Dans ces conditions, aller voter comporte le risque du blanc seing et, de la Gauche à la Droite dites républicaines, l’appartenance à un même moule idéologique global est si patent que le corps social ne peut que continuer à faire les frais d’une pseudo alternance. Quant aux extrémités politiques, l’historien et universitaire que je suis n’apprécie guère l’inévitable chasse aux intellectuels qui s’en suivrait. La démocratie représentative telle qu’exercée aujourd’hui n’apparaît donc bien plus que comme oligarchie. Le « a voté » des élections sonne comme une guillotine de la conscience politique, au sens noble - sans mauvais jeu de mots - du terme. Le tirage au sort, façon ancienne Athènes, réclamé par certains m’oblige à rappeler que la Cité démocratique tient plus du fantasme que de la réalité historique. Et il est vrai que sans contrôle le peuple peut vite devenir populace.

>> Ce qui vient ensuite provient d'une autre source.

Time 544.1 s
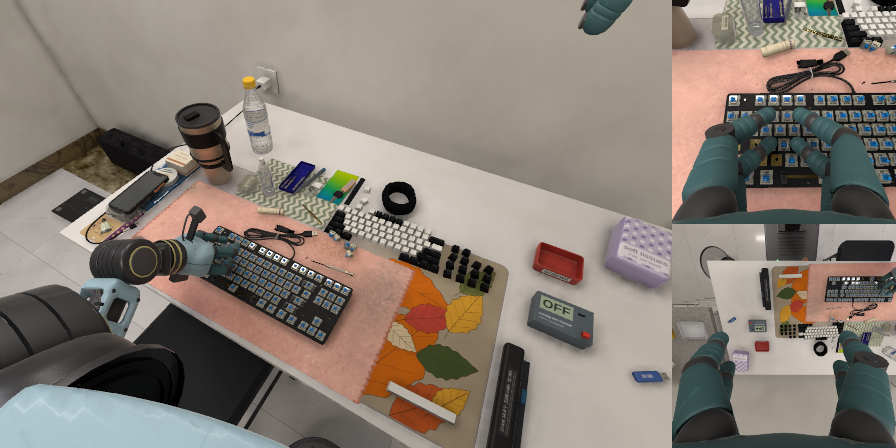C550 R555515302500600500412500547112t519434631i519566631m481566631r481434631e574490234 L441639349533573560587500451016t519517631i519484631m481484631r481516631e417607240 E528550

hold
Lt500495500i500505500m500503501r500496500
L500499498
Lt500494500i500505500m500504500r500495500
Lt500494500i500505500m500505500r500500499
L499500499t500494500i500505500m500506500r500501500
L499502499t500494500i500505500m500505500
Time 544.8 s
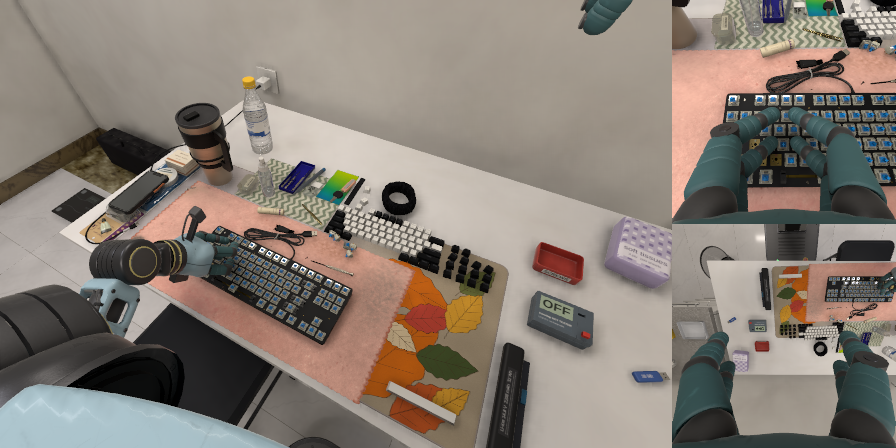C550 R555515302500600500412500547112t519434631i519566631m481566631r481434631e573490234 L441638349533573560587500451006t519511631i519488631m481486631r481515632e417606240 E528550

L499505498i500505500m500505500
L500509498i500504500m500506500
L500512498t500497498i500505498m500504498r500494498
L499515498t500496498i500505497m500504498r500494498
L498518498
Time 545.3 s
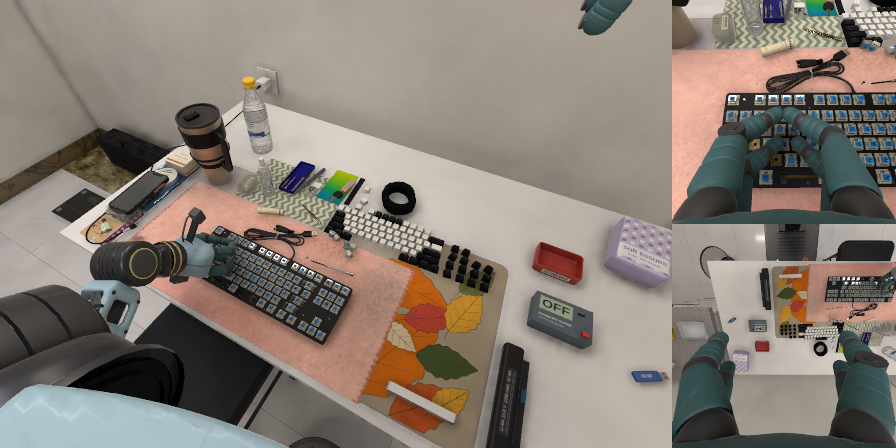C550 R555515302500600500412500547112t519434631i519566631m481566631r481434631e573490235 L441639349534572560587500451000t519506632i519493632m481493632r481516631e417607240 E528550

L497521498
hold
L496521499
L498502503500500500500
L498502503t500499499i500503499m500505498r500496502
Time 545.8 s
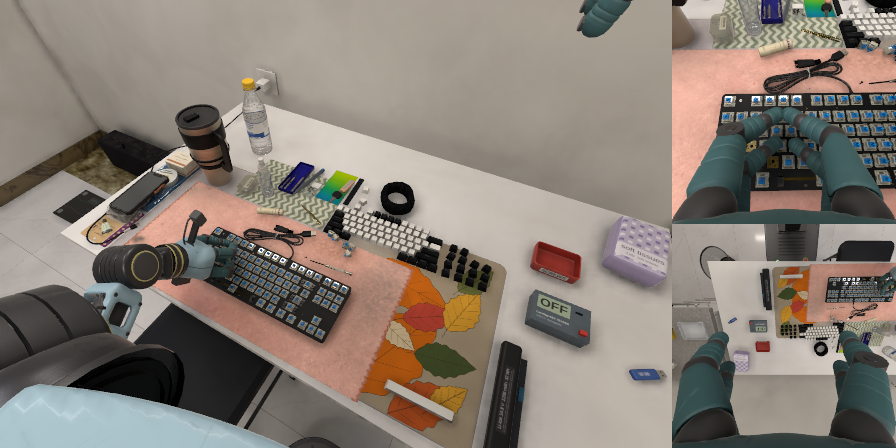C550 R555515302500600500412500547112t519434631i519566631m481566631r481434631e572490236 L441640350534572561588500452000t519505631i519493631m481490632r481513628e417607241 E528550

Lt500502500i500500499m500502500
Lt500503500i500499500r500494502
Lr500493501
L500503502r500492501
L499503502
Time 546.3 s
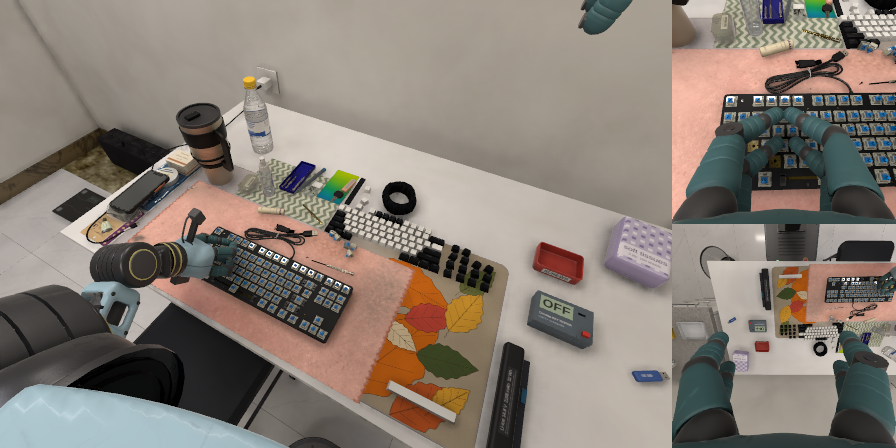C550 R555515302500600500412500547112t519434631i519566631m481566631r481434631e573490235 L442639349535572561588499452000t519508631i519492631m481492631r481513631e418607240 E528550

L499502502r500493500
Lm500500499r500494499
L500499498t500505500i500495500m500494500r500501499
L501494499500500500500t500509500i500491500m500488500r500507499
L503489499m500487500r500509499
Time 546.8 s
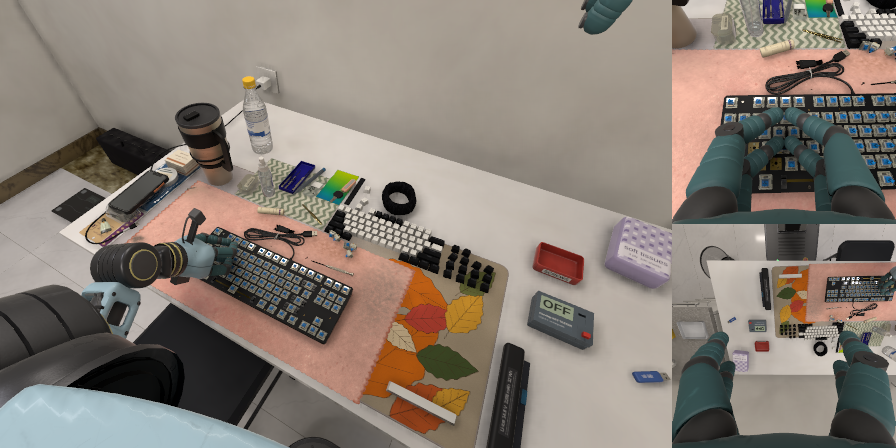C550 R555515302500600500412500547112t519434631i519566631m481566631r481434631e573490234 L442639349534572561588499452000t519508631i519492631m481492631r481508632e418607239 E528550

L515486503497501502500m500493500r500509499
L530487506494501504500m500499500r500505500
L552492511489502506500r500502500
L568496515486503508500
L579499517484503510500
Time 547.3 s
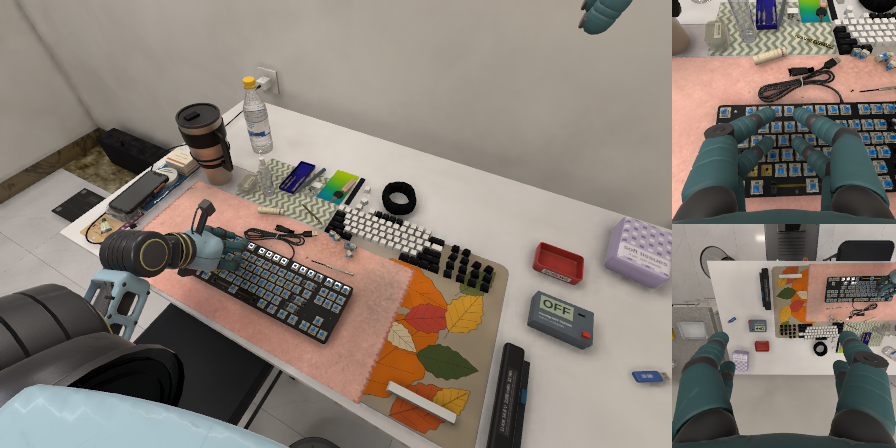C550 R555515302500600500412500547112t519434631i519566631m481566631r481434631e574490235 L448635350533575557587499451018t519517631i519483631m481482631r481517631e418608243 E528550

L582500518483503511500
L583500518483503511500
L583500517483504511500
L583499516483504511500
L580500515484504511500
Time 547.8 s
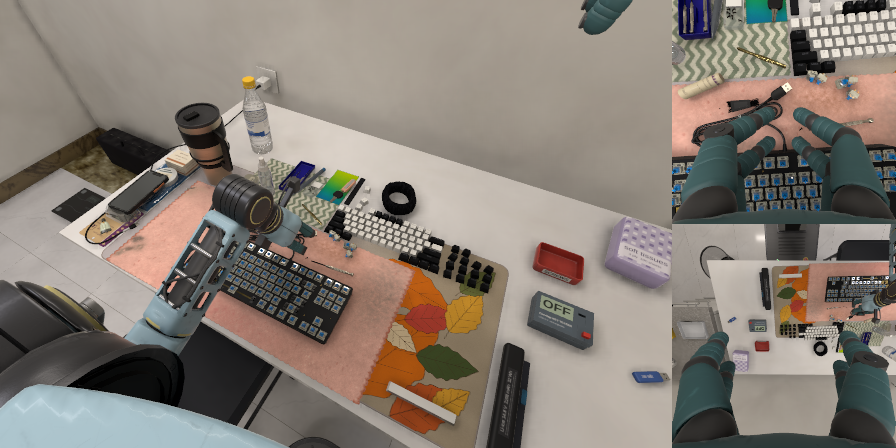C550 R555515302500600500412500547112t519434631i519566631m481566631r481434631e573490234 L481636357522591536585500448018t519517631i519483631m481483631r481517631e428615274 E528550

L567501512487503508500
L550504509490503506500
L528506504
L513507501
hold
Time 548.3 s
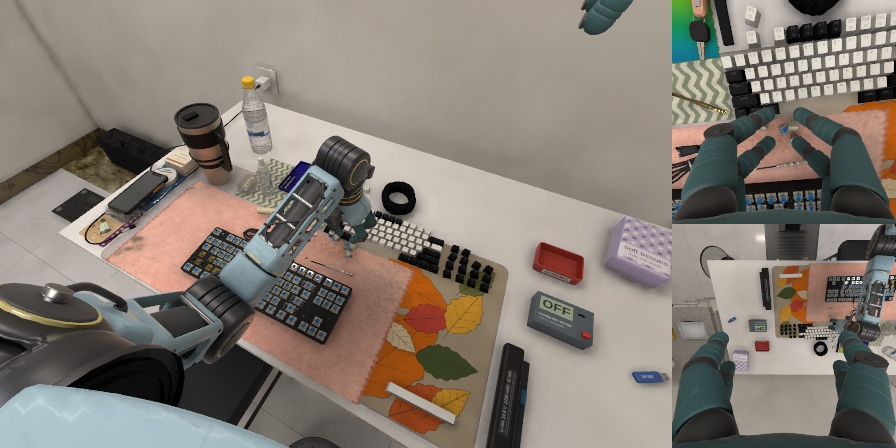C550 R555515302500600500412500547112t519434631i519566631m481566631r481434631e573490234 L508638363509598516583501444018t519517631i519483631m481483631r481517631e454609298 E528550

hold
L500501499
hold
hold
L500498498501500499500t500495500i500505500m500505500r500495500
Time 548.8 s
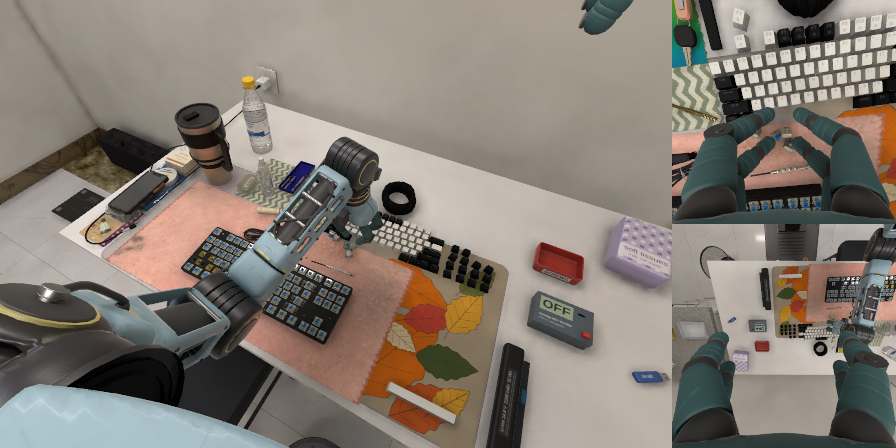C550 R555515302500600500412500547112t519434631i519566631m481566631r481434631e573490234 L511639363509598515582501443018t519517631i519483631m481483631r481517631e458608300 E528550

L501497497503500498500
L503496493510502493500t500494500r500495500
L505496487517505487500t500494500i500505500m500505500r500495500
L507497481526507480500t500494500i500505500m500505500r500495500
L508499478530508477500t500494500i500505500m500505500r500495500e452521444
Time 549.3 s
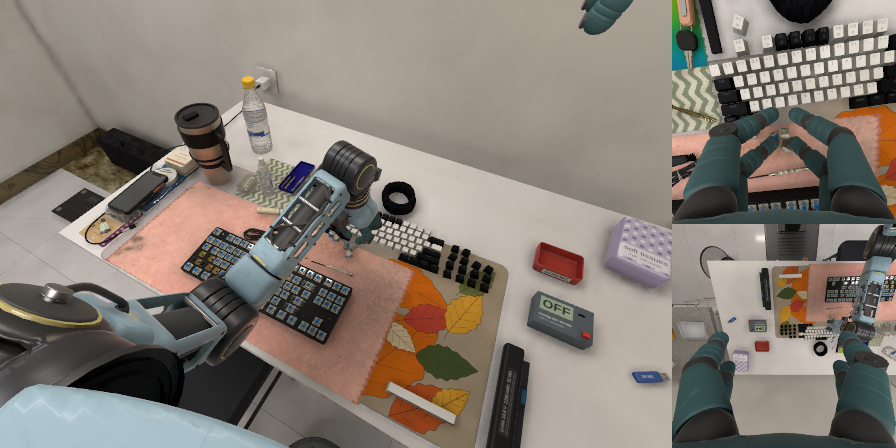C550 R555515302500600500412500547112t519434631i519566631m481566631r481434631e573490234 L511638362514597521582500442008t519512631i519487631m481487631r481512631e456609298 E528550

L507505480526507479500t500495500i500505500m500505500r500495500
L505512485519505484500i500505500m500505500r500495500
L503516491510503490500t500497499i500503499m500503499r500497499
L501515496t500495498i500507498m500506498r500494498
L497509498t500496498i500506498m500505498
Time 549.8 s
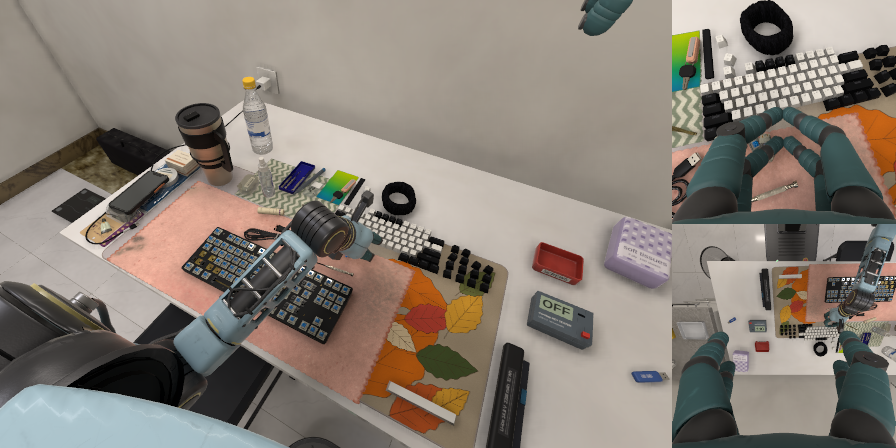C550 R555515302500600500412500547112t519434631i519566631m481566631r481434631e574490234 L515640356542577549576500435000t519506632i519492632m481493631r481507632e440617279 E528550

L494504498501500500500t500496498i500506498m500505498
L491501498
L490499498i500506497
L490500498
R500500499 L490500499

Reste le Couronnement de la démocratie, à condition que le roi exerce un véritable rôle d’arbitre entre les forces constitutives du corps social et politique. Que la monarchie soit garante de la République née du contrat social et le dépôt de bulletin dans l’urne retrouvera sa finalité essentielle.

Le défi est immense, mais ne mourons-nous pas d’un déficit d’utopie ? Il y a encore des Bastilles à prendre, comme le titrait notre journal à l’occasion du Bicentenaire. Parmi elles, la fin des petits maîtres, à laquelle nous a conviés Bertrand Renouvin, sonne aujourd’hui comme une nécessité. Avec quels moyens ? J’avoue ne pas savoir, mais l’urgence est là, au risque d’un éclatement social dont les effets risquent d’être dévastateurs.